For execution, the rule doesn’t bend: only the fully accumulated, natively-parsed JSON from content_block_stop is ever passed to the function that actually deletes the cache or sends the email. best_effort_partial never touches that path. The two parses can disagree for a few hundred milliseconds — the display guesses "confirm": true before the model has finished writing "confirm": false — and that’s an acceptable, purely cosmetic lag, not a correctness bug, because nothing acted on the guess.

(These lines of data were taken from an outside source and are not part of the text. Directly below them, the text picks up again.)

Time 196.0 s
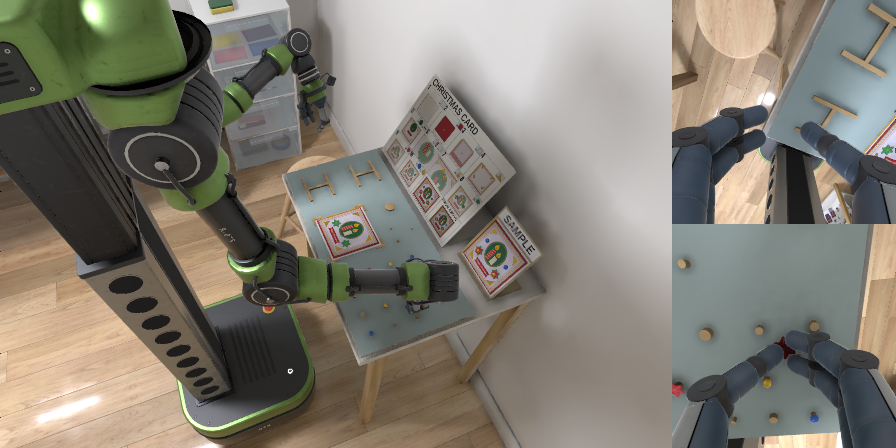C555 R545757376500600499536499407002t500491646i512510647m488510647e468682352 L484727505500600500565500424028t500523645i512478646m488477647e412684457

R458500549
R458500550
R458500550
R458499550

The one real failure mode this doesn’t solve

Sometimes the stream ends and raw still isn’t valid JSON — not because you parsed too early, but because generation was cut off mid-argument (a max_tokens limit hit while inside a tool call, or a dropped connection). Check for this explicitly rather than letting the final json.loads throw a generic error you’ll mis-file as a client bug:

if stream.get_final_message().stop_reason == "max_tokens" and raw and not is_complete(raw):
    # Genuinely truncated. Do not attempt to execute a completed-looking guess —
    # retry with a larger budget or ask the model to continue this specific call.
    ...

Treat this the same way you’d treat any other incomplete-write case in tool design generally: a truncated tool call is an error state to surface, not a partial success to salvage by feeding it through best_effort_partial and hoping.

What I’d actually do

  1. Never json.loads a growing buffer and treat exceptions as normal. If you need incremental display, use a tolerant completer whose output is explicitly display-only.
  2. Keep one code path for execution: the fully-accumulated string, parsed after content_block_stop. It’s the only string a JSON parser was ever meant to see.
  3. Check stop_reason before you trust that the block actually closed. A stream ending isn’t the same claim as a tool call completing.
  4. If the progressive-display code is more complex than the tool itself, cut it. Buffer-and-parse-at-the-end is a completely legitimate answer for low-frequency or small-argument tools; the incremental path earns its complexity on large arguments users are actually watching fill in.